Anyone who has been in the book business for more than two weeks knows that the Christmas selling season is absolutely crucial to a retail store’s success. Most bookstores do three or four times the business in December compared with any other single month of the year. It’s not even close.

Anyone who has been in a bookstore for more than five minutes, or who has any common sense, also knows that you have to have books on the shelves in order to sell them. And any sentient being with a consciousness above that of a meatloaf must also realize that if you don’t ship books to bookstores at Christmas, they can’t sell them for you. You might as well just sign over the mortgage to Amazon and be done with it.

Why, then, do some publishers allow draconian credit policies to overrule common sense by tightening the credit noose on stores at the worst possible time of year? Some of our publishing colleagues seem to have forgotten the necessity of having actual books available for actual live customers. In all the giddy rapture about digital content, publishers seem to ignore the fact that three-quarters of all the books sold this season will still be the old-fashioned kind, the kind people have been buying for centuries, the physical objects printed on paper. Yet credit terms have never been tighter, constricting the flow of merchandise, causing sales to be lost.

Punitive credit policies can have a direct effect on holiday sales. By imposing tougher credit limits and enforcing stricter payment terms, publishers can virtually guarantee that many books will never sit on a bookshelf or sales table during the busiest book-buying season of the year. Publishers themselves increase their output in the fall, yet often fail to increase credit limits that would allow retailers to carry all of these new releases. The result is often massive returns, as booksellers must choose between keeping titles they know they can sell at Christmas or risk being put “on hold” and not getting the newest books for the fall.

In better times, publishers and booksellers worked together, in partnership, to promote authors, to increase sales, and to expand the book business as a whole.
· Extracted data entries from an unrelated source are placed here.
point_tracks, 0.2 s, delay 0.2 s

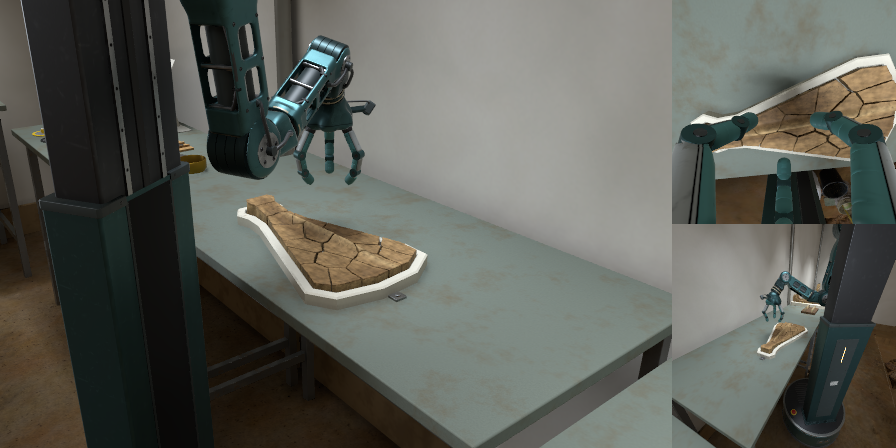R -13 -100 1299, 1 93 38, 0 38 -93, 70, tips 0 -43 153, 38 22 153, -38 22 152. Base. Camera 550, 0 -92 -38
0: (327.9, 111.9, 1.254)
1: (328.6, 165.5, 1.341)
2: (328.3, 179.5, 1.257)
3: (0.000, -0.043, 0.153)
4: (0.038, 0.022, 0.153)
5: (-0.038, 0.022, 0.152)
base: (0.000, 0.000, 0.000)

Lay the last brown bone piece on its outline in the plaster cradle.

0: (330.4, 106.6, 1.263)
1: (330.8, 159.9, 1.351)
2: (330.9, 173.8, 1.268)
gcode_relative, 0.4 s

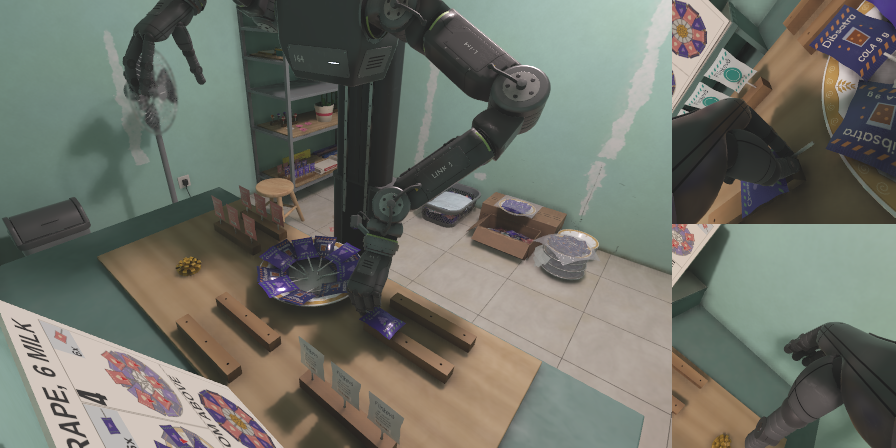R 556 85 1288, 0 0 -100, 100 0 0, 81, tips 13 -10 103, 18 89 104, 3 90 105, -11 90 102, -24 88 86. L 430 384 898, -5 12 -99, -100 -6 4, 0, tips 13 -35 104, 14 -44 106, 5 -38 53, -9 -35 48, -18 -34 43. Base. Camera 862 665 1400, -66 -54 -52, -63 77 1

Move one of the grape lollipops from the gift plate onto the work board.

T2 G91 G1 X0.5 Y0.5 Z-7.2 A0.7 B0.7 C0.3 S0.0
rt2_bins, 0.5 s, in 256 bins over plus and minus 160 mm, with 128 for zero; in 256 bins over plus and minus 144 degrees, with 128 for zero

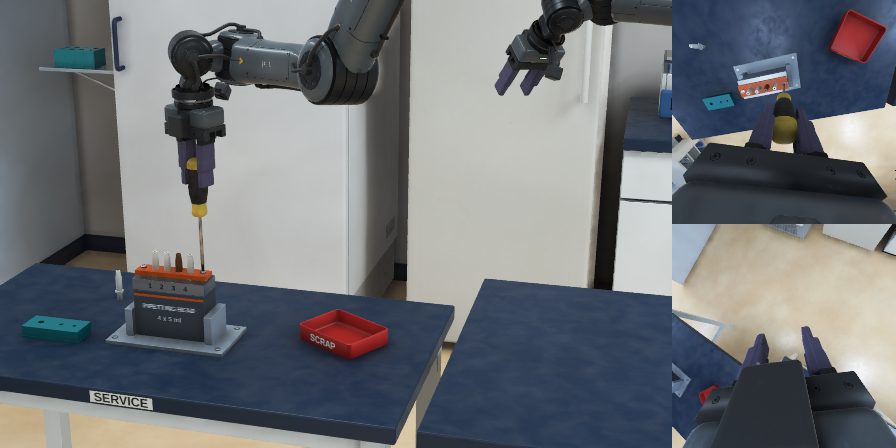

In those halcyon days, every publisher offered extended holiday terms, like “Christmas dating,” a tacit acknowledgment that it was in everyone’s interest to get more books into more customers’ hands, especially during the critical shopping season. American shoppers are accustomed to immediate gratification. If a book they want to buy for a gift isn’t in the store when they want it, they will very likely spend their money on a pair of slippers instead.

Publishers have their own problems, to be sure, but putting the squeeze on retail bookstores is unlikely to solve many of them. Booksellers are the unsung foot soldiers of a complex distribution system, which, after all, was invented by publishers, decades ago, and hasn’t improved much over the years. But that distribution system, however antiquated, is not going to go away overnight. And it may not be quite as broken as some people think. There will always be a need for places where customers can browse, shop, and leaf through a real book. And that means shipping more books into stores, especially during the busiest season, so that they can be seen and purchased as gifts by mighty throngs of holiday shoppers.

Bookstores still need books. And publishers still need bookstores. This Christmas shopping season, for the sake of the industry, the Credit Grinch needs to take a holiday.

David Didriksen has been a retail bookseller for 35 years. He held executive positions with a number of regional chains, including Lauriat’s, Paperback Booksmith, and Kroch’s and Brentano’s. As senior vice president for Hudson News, he ran the Book Corner chain and opened Hudson’s first airport bookstores. Currently, he is the owner of Willow Books & Cafe, one of the largest independent bookstores in the northeast, located in Acton, Mass. This month marks the 15th anniversary of Willow Books & Cafe.